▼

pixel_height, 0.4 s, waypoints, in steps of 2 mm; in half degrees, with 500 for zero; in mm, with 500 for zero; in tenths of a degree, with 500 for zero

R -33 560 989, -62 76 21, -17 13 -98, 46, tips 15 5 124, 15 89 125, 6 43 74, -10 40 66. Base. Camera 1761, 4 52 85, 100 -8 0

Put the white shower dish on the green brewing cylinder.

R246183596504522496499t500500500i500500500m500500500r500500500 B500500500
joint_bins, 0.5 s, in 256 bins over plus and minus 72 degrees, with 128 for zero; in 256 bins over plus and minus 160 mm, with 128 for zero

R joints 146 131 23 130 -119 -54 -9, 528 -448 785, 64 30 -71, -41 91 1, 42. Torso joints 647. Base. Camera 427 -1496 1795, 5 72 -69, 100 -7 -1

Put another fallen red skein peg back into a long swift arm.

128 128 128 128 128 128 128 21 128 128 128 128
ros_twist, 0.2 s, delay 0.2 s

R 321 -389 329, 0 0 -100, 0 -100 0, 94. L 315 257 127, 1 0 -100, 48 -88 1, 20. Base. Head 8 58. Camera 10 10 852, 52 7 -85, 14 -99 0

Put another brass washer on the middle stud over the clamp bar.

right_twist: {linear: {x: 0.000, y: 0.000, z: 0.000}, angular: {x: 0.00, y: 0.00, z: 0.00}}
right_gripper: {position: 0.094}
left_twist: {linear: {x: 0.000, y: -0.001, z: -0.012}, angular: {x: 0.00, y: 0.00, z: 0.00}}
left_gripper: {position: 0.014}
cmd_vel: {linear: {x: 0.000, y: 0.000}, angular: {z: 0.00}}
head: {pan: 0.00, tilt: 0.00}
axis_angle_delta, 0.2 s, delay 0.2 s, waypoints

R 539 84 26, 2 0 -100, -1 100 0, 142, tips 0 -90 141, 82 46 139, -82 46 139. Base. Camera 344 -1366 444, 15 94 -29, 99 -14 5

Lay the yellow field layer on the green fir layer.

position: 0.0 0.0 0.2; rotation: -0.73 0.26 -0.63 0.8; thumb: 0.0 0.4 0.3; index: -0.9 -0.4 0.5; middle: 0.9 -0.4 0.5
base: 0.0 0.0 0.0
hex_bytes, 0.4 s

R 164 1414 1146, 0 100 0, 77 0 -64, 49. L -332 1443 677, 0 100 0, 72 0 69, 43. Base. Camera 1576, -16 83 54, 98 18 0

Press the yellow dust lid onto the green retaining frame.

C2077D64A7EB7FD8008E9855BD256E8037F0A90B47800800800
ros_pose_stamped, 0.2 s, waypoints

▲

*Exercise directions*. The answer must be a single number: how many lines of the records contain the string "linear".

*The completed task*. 3